Venezuela's President Nicolas Maduro waves to supporters after the inauguration of cable car public transportation system, in the popular neighborhood of Petare, in Caracas, Venezuela, Tuesday, Dec. 1, 2015. (AP Photo/Ariana Cubillos)
CARACAS – Venezuelans are stockpiling food and putting off plans as the South American country brims with excitement and dread ahead of elections that could hand the opposition control of congress for the first time since 1998. Once-loyal supporters of the late Hugo Chavez appear to be tiring of high crime, widespread shortages and triple-digit inflation.
The socialists currently hold 99 of Venezuela's 167 legislative seats but some estimates have the opposition coalition within grasping distance of a two-thirds majority, an outcome that would breathe life into threats to recall Chavez's heir, President Nicolas Maduro, and back up claims that his party's mandate is crumbling.
It's also possible government opponents could win the popular vote by a landslide, but fail to gain that super-majority due to a voting system that favors less populated rural districts over opposition-leaning urban areas.
Opposition leaders, emboldened by polls giving them a 30-point lead in voter supporter, are warning that a loss Sunday could mean only that the government has committed vote fraud.

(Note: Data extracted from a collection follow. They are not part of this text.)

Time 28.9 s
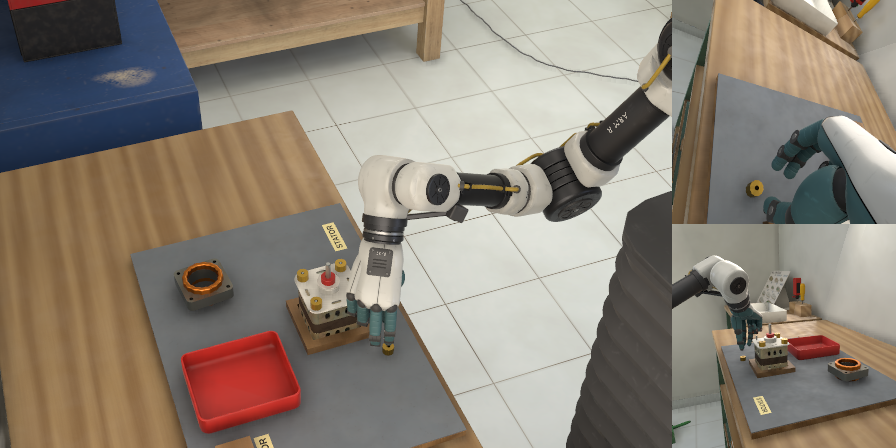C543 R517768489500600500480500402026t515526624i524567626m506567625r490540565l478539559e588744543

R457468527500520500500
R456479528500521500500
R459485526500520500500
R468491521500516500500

Maduro's allies, meanwhile, ridicule the opposition for appearing to take a victory lap before ballots have been cast, a prelude to what they have long denounced as a U.S.-backed plot to undo Chavez's revolution.
At a weekend rally, Maduro shouted that he would "never surrender the revolution."
"If the hard-core right-wingers win on Dec. 6, prepare for chaos, violence and protests that overwhelm this country," he said.
The mounting tension has spilled into violence in recent weeks, with opposition candidates complaining of armed men surrounding their caravans and beating their aides.
The fatal shooting of an opposition politician at a campaign rally last week increased already high levels of anxiety. Many Venezuelans are putting their lives on hold until after the election, delaying business travel, putting off decisions and even holding back on taking cars in for repairs. On Saturday, shoppers with hand trucks mobbed a trading center where black market goods are sold, saying they were stockpiling pantry items just in case.
The socialist party, which has won every national election except a 2007 constitutional referendum that would have expanded Chavez's powers, is trying hard to project a sense of electoral invincibility. "Seventeen years of victory," runs one ad tagline.
Some of its tactics, including barring prominent opponents from running and handing out goodies like Chinese-made tablet computers, have drawn rebukes from the U.S. and other foreign governments who say the playing field is tilted.
"We see these tricks with every election, but this year they've turned up the volume," said Luis Lander, director of the non-partisan watchdog group Venezuela Electoral Observatory.
Unlike past Venezuelan elections, which drew legitimacy from international monitoring, the only foreign delegation looking on this time is from the Union of South American Nations, a regional bloc that critics say lacks the experience and objectivity to mediate any messy fight over results.
The ruling party is doing all it can to tap into the deep love many Venezuelans still feel for Chavez, widely seen as the first leader to share the country's oil bounty with the masses. On Sunday, some voters will cast ballots in polling centers called "Pure Blood of Chavez" and "Chavez's Genius."
Government supporter Martha Rivera, an architect, is nervous that Sunday could undo Chavez's programs. "If the opposition takes the National Assembly, they'll use their foothold to stage a coup," she said. "We'd lose all the social advances we've made."
The opposition has a totemic figure of its own: jailed leader Leopoldo Lopez, who was sentenced to more than a decade in prison in connection with a wave of anti-government protests in 2014. His hand-written notes from jail feature in opposition ads and his declarations are read out by his wife at campaign rallies.
If the opposition wins, it will try to free Lopez and other leaders it considers political prisoners. The coalition has also promised to force Maduro to loosen his grip on institutions like the Supreme Court and National Electoral Council. And a hardline wing would push for a presidential recall campaign.
Aside from that, the coalition has made few concrete policy proposals, instead focusing on anger with the ruling party.
That discontent is evident even in socialist strongholds like Caucaguita, a hilltop neighborhood of zinc-roofed shacks in Caracas. There, the opposition is pressing to capture a district now represented by the wife of the National Assembly's powerful leader, Diosdado Cabello.
Hairdresser Jesus Toledo is among voters defecting from socialism over quality of life issues, including lack of running water and inconsistent electricity. He had been campaigning for the opposition, but says he stopped after a fellow Caucaguita organizer was killed in what some neighbors believe was political retaliation.
Toledo neighbor Marta Pacheco continues to campaign despite fears for her safety.
"Chavez helped me a lot. I certainly can't deny it," she said in the small, tidy apartment she shares with her eight children and grandchildren. "But I have to take a stand now for my family's future."